In Antwerpen komt de extremistische Islampartij van R. Ahrouch op. De kranten smeerden het nieuws breed uit en lezers kropen verontwaardigd in hun pen- tenminste: als de redactie en de partijdigheid van de moderator die mogelijkheid openliet.
Zeker is het echter dat het om een fundamentele ontwikkeling in onze samenleving gaat. De greep naar (een deel van) de macht door extremistische moslims heeft zich nooit zo opvallend zichtbaar voorgedaan.
Enig nadenken doet beseffen dat het opkomen bij verkiezingen van een extremistische islampartij toch enkele interessante beschouwingen oplevert.

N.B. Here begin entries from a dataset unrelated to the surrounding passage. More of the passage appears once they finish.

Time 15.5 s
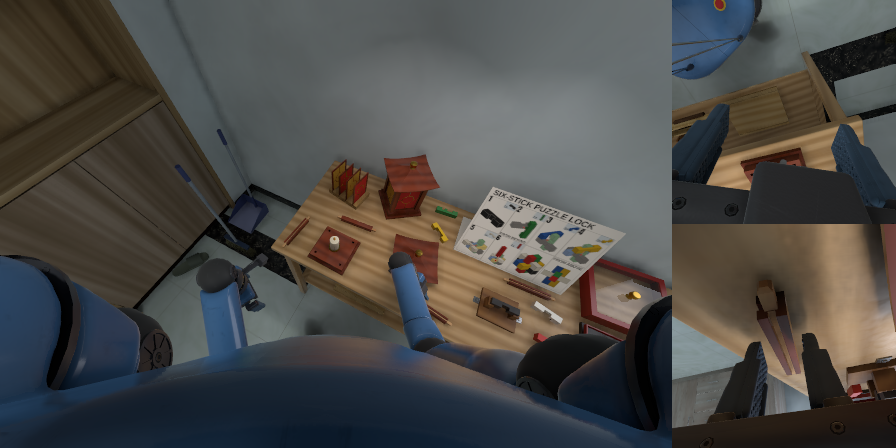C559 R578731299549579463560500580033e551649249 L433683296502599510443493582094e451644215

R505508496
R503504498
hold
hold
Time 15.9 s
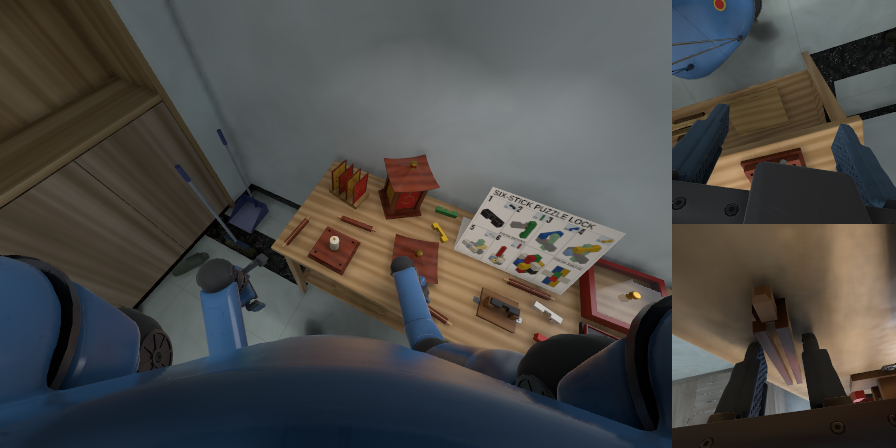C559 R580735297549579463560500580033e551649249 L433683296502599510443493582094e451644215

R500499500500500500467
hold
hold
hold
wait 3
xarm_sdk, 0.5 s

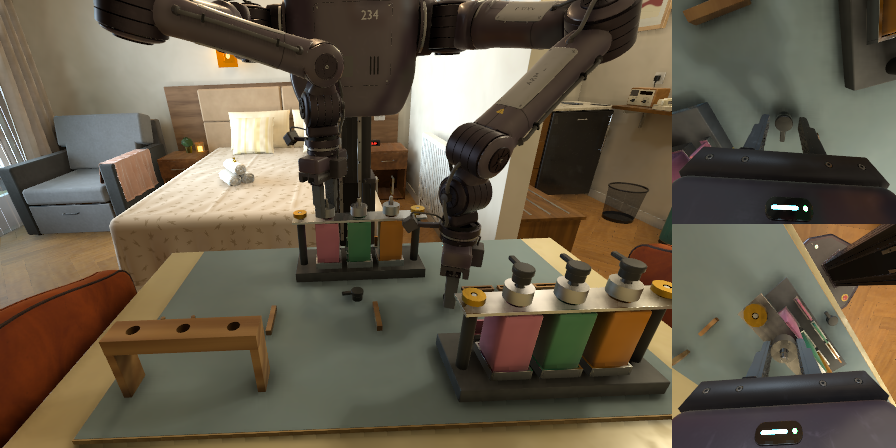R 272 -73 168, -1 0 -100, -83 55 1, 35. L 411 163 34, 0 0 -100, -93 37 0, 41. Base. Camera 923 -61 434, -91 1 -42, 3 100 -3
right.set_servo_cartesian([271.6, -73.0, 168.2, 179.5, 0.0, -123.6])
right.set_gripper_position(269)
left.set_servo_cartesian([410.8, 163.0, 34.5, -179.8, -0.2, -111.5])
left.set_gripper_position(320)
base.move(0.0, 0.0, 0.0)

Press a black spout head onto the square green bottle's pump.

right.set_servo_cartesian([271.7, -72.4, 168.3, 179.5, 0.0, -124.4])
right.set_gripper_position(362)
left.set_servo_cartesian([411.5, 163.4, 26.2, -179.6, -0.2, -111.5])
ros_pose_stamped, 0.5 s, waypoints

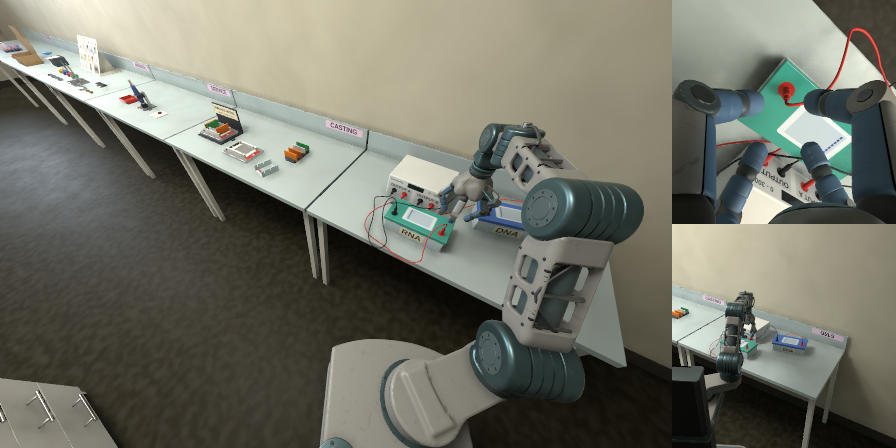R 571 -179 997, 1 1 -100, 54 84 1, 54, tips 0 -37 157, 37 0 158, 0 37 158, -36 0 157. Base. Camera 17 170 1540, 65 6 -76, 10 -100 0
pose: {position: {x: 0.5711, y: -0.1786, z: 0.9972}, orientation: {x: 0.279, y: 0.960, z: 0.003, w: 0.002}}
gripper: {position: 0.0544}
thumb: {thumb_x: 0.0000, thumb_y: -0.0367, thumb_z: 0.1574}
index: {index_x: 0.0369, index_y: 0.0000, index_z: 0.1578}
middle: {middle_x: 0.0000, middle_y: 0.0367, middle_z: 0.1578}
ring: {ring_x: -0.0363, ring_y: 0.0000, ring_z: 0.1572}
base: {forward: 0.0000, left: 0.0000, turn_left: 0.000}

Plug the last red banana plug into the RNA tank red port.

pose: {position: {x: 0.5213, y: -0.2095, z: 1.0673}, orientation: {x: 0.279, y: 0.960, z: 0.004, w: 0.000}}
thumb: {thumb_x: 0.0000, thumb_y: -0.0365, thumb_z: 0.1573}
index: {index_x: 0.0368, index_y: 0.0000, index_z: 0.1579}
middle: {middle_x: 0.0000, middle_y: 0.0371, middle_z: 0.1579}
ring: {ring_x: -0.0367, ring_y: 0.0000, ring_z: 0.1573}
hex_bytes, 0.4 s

In wat volgt som ik er enkele op.
Het eerste punt is: mensen worden brutaal uit hun luie intellectuele en morele slaap gewekt. Het is dus toch waar, wat sommigen al zo lang – al dan niet op een verstandige manier – rondbazuinen: er bedreigt ons een gevaar! Want de islampartij zou helemaal geen probleem vormen, als ze zich niet voluit en openlijk zou voornemen om belangrijke verworvenheden van onze verlichte westerse maatschappij terug te draaien: segregatie van man en vrouw, onderschikking van de wet aan de religie, voorrang voor een “heilig boek” op de gerichtheid op wetenschappelijke en maatschappelijke vooruitgang, beknotting van vrijheid van denken, spreken en schrijven, invoering van de sharia.
Dus wordt de vetgemeste, zelfvoldane westerling geconfronteerd met de gedachte dat een maatschappelijke verworvenheid nooit definitief verworven is.
Dat roept een tweede gedachte op. Als we willen erkennen dat onze verworvenheden nooit definitief zijn, moeten we ook een andere houding aannemen dan vandaag om deze verworvenheden te beschermen. Dat geldt overigens ook voor militaire bescherming, want na de aanslagen blijkt ook dat nodig. Jonathan Holslag schreef onlangs dat defensie noodzakelijk is, maar dat we de moed niet meer hebben om dat openlijk onder ogen te zien. We geven meer uit aan onze jaarlijkse reisjes dan aan onze veiligheid! Ik ben het met Holslag niet altijd eens, maar op dit punt geef ik hem gelijk. De verschijning van de politieke islam roept ons daarom op ons te bezinnen over de verdediging van onze maatschappij.
Derde punt: die verdediging moeten we niet gaan zoeken bij kletsmajoors zoals die van de Conseil de l’ Europe. Die hebben kennelijk nog steeds niet begrepen dàt er een maatschappelijk gevaar bestaat. Ter illustratie voeg ik na onderhavige tekst het webadres van een interessante resolutie van deze Conseil bij. Het gaat daarbij zelfs niet eens om immigratie zelf, al is ook dat een buitengewoon heikel punt, zoals Paul Collier al veel eerder uitgebreid heeft laten zien.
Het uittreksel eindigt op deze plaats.